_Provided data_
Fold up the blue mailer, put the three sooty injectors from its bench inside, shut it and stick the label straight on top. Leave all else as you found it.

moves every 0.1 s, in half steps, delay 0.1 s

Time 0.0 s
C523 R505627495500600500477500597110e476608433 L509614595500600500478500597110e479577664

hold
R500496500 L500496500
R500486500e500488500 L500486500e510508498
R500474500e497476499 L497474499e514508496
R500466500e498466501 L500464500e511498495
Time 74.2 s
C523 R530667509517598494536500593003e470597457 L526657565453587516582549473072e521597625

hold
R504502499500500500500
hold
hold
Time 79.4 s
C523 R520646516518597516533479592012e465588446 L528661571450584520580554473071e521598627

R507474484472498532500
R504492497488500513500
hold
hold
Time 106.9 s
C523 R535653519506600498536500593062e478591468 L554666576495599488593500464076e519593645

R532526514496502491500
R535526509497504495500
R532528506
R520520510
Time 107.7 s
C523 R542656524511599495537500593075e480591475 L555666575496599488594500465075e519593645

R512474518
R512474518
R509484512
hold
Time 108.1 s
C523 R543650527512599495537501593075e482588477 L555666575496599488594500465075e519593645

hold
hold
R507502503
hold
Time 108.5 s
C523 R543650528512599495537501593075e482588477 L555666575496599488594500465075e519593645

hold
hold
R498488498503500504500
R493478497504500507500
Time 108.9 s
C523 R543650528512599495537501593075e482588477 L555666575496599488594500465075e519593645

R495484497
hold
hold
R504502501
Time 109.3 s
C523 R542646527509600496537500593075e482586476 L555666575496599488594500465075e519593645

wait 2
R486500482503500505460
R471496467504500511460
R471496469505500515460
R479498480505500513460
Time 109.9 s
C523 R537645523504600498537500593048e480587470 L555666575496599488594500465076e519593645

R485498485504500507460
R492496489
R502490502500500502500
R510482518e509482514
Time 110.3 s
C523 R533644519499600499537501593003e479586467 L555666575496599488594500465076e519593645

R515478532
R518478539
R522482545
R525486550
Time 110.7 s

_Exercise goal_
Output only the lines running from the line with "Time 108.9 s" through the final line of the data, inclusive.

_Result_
Time 108.9 s
C523 R543650528512599495537501593075e482588477 L555666575496599488594500465075e519593645

R495484497
hold
hold
R504502501
Time 109.3 s
C523 R542646527509600496537500593075e482586476 L555666575496599488594500465075e519593645

wait 2
R486500482503500505460
R471496467504500511460
R471496469505500515460
R479498480505500513460
Time 109.9 s
C523 R537645523504600498537500593048e480587470 L555666575496599488594500465076e519593645

R485498485504500507460
R492496489
R502490502500500502500
R510482518e509482514
Time 110.3 s
C523 R533644519499600499537501593003e479586467 L555666575496599488594500465076e519593645

R515478532
R518478539
R522482545
R525486550
Time 110.7 s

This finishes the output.